WINSTON-SALEM, N.C. - It was a storybook ending for Triad-native John Isner as he came from behind to defeat French qualifier Julien Benneteau 4-6, 6-3, 6-4 to capture the inaugural Winston-Salem Open championship.

The fourth-seeded Isner received the full support of the local crowd, which watched him rally back after a shaky first set to capture the third ATP Tour title of his career.

"Any time you can win a tournament at this level, it's an accomplishment," said Isner. "For me personally, this is great because I did it in virtually my home town."

Isner, who stayed at his parent's home in Greensboro during the tournament, said after the match that coming home to his mother's home-cooked meals played a big part in his success this week.

"(This week) was very different in the fact that every day when I've left the court, I've gone home instead of being cooped up in a hotel room," said Isner. "I get to relax on my parent's patio, watch TV and throw the ball to my dog. It's a break from the norm for me and it was everything I needed."

In almost a complete reversal of a typical match for the big-serving Isner, it was Benneteau who possessed the dominating serve early, surrendering no more than one point in any of his first seven service games. At the same time, the Frenchman was putting a lot of pressure on Isner's serve, earning a break at 4-4 and then serving out the first set 6-4.

The outer reaches of Hurricane Irene brought winds that swirled through the tournament court in the first set, conditions that Isner admitted were handled better by Benneteau.

"You really have to be on top of your footwork in the wind because the ball is moving every which way," said Isner. "He was doing that a lot better than me. Fortunately, I feel like (the wind) calmed down at one point there in the second set and pretty much in the third."

Along with a change in the winds came a change in Isner's confidence level as his footwork picked up and he began making fewer unforced errors. After finally winning more than a point on Benneteau's serve at 2-3 in the second set, he earned his first break of the match at 3-4 and went on to serve out the set 6-3 to force a third.

Once he got in his rhythm in the third set, there was no stopping the 6-foot 9-inch Isner, who after earning an early break, turned up the heat on his serve, saving the fastest for the final game when he cracked a 139 mph ace.

"I was just lackluster out there for a good part of that match, especially in the first set," said Isner. "I told myself to try to get my intensity up and try to move ahead a little bit in his (service) games. I did in that 4-3 game in the second set and was able to break. Once I broke serve there, I felt confident for the rest of the match."

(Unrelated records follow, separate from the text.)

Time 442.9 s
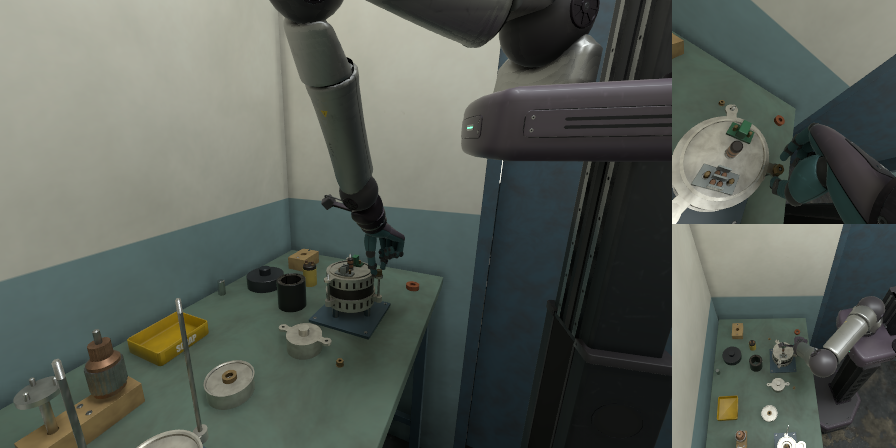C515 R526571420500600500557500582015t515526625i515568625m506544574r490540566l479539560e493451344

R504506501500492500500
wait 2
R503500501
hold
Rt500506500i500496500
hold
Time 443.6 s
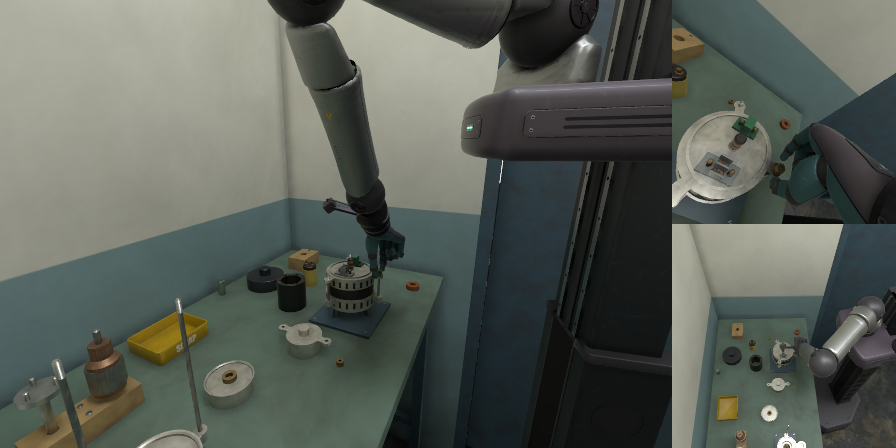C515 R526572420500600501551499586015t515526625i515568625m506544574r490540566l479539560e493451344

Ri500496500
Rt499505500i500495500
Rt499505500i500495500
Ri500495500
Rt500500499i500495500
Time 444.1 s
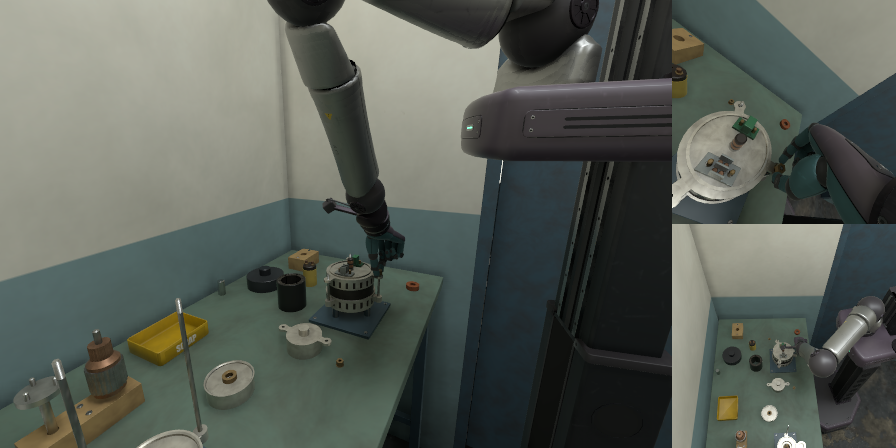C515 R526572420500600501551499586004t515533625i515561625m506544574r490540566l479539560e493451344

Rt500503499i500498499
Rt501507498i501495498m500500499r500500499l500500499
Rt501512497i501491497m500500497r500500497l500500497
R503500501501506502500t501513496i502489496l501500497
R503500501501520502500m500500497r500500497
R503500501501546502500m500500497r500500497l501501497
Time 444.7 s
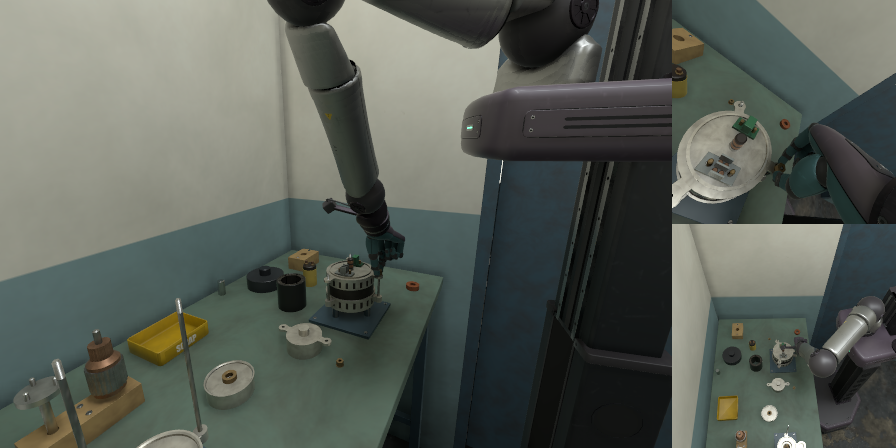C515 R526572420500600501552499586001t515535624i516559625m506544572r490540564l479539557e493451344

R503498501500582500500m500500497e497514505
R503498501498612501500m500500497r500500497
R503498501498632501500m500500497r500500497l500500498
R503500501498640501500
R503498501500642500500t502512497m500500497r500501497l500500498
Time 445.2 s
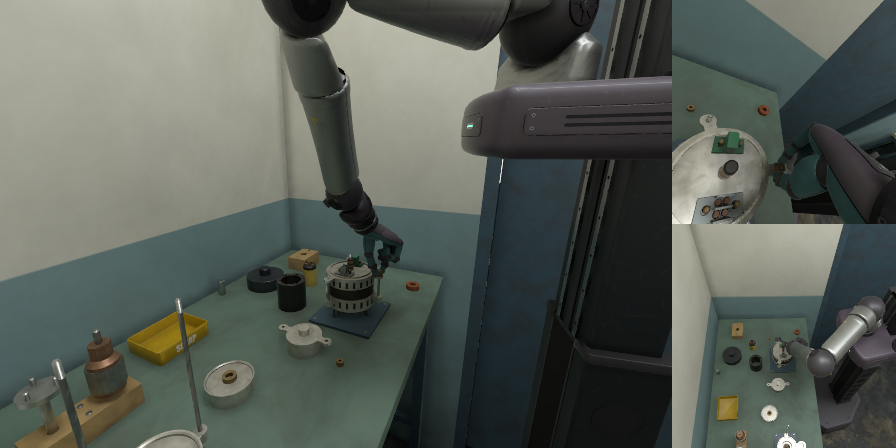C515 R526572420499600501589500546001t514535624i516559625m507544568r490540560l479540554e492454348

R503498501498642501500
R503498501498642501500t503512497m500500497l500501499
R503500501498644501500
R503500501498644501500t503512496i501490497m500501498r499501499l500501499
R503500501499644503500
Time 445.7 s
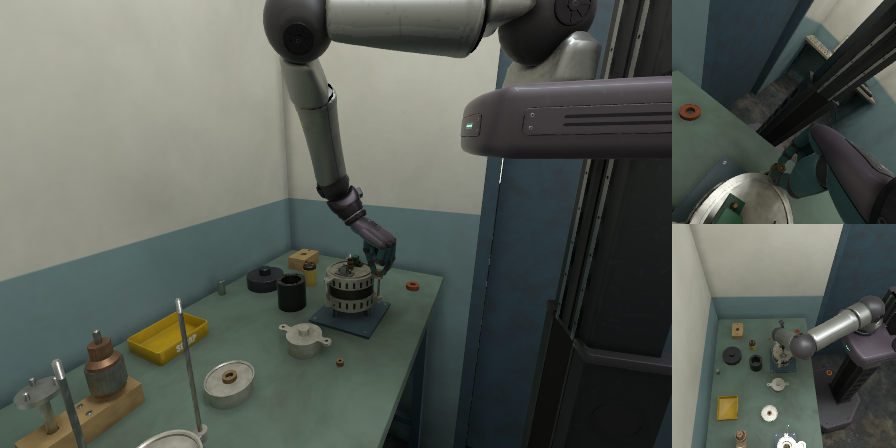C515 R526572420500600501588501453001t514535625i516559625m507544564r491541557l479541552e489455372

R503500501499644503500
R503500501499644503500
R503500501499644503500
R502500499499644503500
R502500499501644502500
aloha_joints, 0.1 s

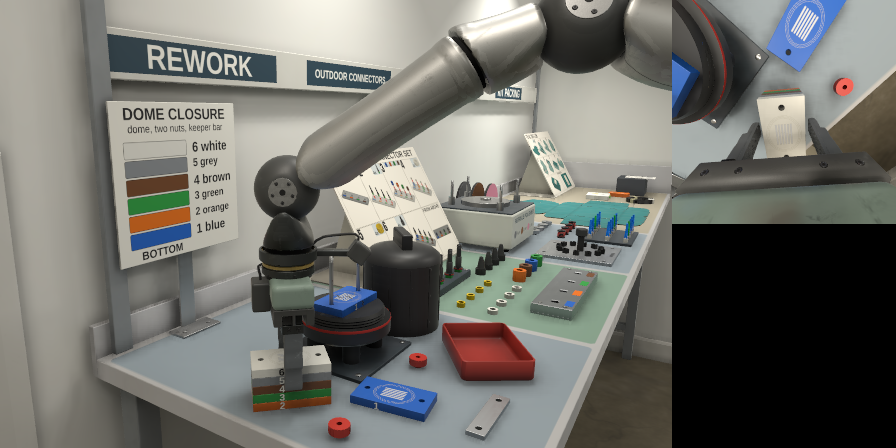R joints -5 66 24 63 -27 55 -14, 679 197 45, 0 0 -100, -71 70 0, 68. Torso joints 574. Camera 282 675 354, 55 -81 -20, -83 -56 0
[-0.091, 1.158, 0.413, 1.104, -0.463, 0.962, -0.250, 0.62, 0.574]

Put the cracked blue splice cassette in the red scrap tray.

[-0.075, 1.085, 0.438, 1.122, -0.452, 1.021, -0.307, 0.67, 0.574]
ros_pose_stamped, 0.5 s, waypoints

That Benneteau was even in the championship match was a miracle in and of itself. After missing time with an injury, the Frenchman's ranking had dropped to the point that he had to come through the qualifying to earn a spot in the main draw.

In what had to be one of the crazier weeks of his life, Benneteau played nine matches in eight days and totaled more than 14 hours on the court.

"I spent more than a week here, and I have good memories now here," said Benneteau. "We had an earthquake and now a hurricane, and I played nine matches in eight days. It's been a good week, and I have to say that it's a very, very good tournament."

Both Isner and Benneteau echoed the thoughts of many the others about the quality of the Winston-Salem Open in its first year and said that they would be back for next year's edition.

"After winning this event this year, I really don't anticipate skipping out on this event next year," said Isner. "It's not often that you get to play this close to home.